At CES 2026, NVIDIA detailed how its new BlueField-4 data processing unit underpins the NVIDIA Inference Context Memory Storage Platform, a storage architecture designed specifically for long-context, multi-turn agentic AI. As AI systems move beyond single-prompt inference toward persistent reasoning, they generate large volumes of key-value (KV) cache data that cannot remain resident in GPU memory without constraining throughput. BlueField-4 addresses this gap by offloading context memory management, sharing, and security into a dedicated storage processor tightly integrated with Rubin-class GPU clusters.
The Inference Context Memory Storage Platform extends effective GPU memory by enabling high-bandwidth, low-latency sharing of KV cache across rack-scale systems. NVIDIA says this approach can increase tokens per second and improve power efficiency by up to 5x compared with traditional storage paths. BlueField-4 manages KV placement in hardware, eliminating metadata overhead and reducing data movement between GPUs and storage. Combined with RDMA over Spectrum-X Ethernet, the platform allows AI agents to reuse and persist context across sessions and nodes, improving responsiveness and throughput for multi-agent inference.
BlueField-4 represents a generational shift from earlier BlueField DPUs, which focused primarily on infrastructure offload and security. BlueField-1 and -2 concentrated on networking, storage, and security acceleration for cloud and enterprise data centers, while BlueField-3 expanded inline acceleration and isolation for large-scale AI fabrics. With BlueField-4, NVIDIA positions the DPU as a core component of the AI memory hierarchy, optimized for KV cache handling and integrated with the DOCA framework, NIXL library, and NVIDIA Dynamo software to support cluster-level coordination for agentic workloads.

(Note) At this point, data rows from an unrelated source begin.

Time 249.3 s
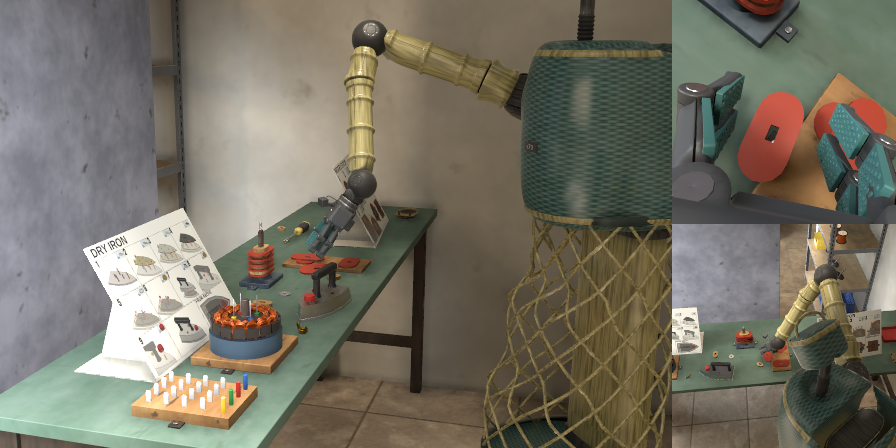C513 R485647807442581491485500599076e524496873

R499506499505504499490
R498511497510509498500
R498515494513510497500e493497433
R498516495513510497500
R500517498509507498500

- Purpose-built for AI-native storage supporting long-context, multi-turn inference
- Hardware-accelerated KV cache placement and sharing managed by BlueField-4
- Up to 5x improvement in tokens per second and power efficiency versus traditional storage
- RDMA-based access over Spectrum-X Ethernet for high-bandwidth, low-latency context sharing
- Integrated with NVIDIA DOCA, NIXL, and Dynamo for coordinated inference at scale
- Platform availability targeted for the second half of 2026, with broad storage partner support
“AI is revolutionizing the entire computing stack — and now, storage,” said Jensen Huang, founder and CEO of NVIDIA. “With BlueField-4, NVIDIA and our software and hardware partners are reinventing the storage stack for the next frontier of AI.”
🌐 Analysis
BlueField-4 signals NVIDIA’s view that memory and storage, not just compute, now define AI system scalability. As agentic and MoE models push context sizes beyond what GPUs can hold economically, dedicated KV-aware storage becomes a performance lever. Competing approaches rely on CPU-centric or software-managed cache tiers, but NVIDIA’s strategy embeds context management directly into the DPU and fabric, reinforcing its rack-scale architecture model alongside Rubin GPUs and NVLink-centric systems.